Issayas Afeworqi en train visiter laboratoire pharmaceutique à Kampala Ouganda 17-8-2011.
Issayas Afeworqi en train de visiter un laboratoire pharmaceutique à Kampala (Ouganda) le 17-8-2011. © AFP - PETER BUSOMOKE
 
La passion de l’Erythrée
A ses yeux, Afeworqi est poussé par la passion de son pays et la nécessité de lui donner un rôle important. «Il est également porté par un goût du pouvoir et ne supporte pas la contradiction», rapporte le chercheur.

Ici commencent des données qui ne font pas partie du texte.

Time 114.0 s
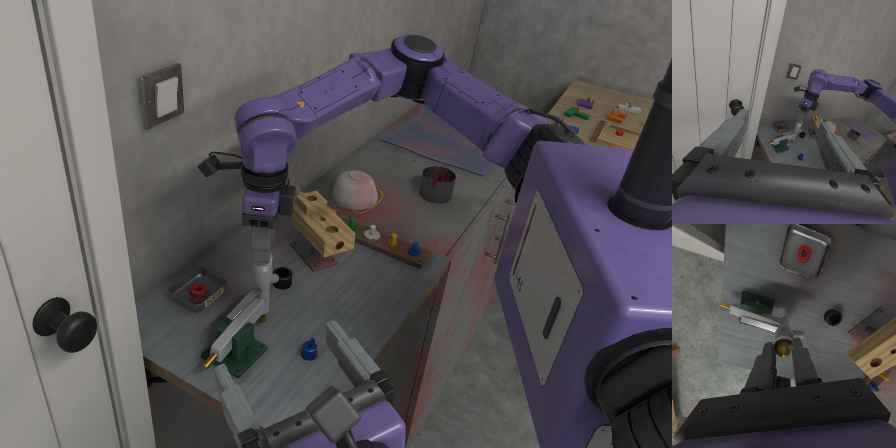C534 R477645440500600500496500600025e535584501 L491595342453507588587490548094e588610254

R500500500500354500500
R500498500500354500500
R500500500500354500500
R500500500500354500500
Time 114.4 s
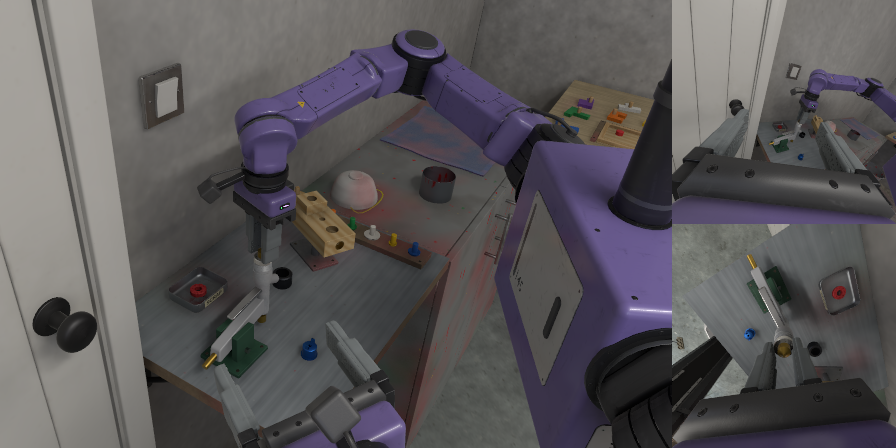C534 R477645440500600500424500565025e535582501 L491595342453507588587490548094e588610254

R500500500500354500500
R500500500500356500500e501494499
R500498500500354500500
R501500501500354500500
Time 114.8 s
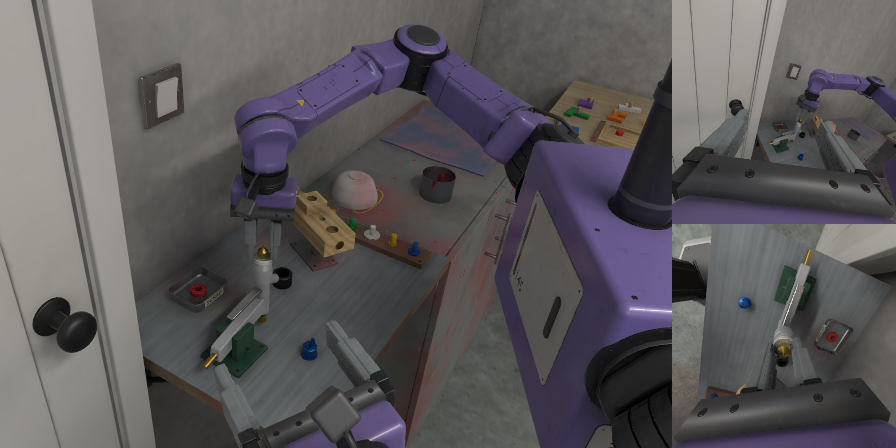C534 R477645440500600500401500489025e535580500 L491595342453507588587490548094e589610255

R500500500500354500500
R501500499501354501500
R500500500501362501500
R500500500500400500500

 «C’est Ubu roi et Joseph Staline», poursuit-il. Un Staline qui est resté le combattant d’autrefois calculateur et cynique. «Regardez ses liens avec les shebab somaliens. C’est uniquement un moyen pour nuire à l’Ethiopie qu’il veut détruire par tous les moyens !», commente Gérard Prunier.   

Ce «père de l’indépendance» érythréenne dispose encore d’une certaine assise populaire, notamment parmi les Erythréens en âge d’avoir connu les années de guerre. Mais depuis qu’il dirige le pays, il s’est mis à beaucoup boire, «désillusionné par l’évolution du socialisme», pense Gérard Prunier. Dans le même temps, il est très paranoïaque, comme nombre de dirigeants de la Corne de l’Afrique, aux dires du consultant. Il souffrirait aujourd’hui d’une grave maladie du foie, ce qui nécessiterait une greffe, que son système immunitaire n’est pas pour le moment capable d’accepter, selon le chercheur.   

Reste à savoir pourquoi la nature du régime érythréen et la personnalité de son président sont  aussi peu connues à l’étranger… «Issayas Afeworqi a longtemps su s’attirer la sympathie de groupies occidentaux, orphelins de mai 68», observe Gérard Prunier. Des soutiens qui lui ont permis d’échapper aux foudres des critiques internationales, mais qui se sont amenuisées avec le temps.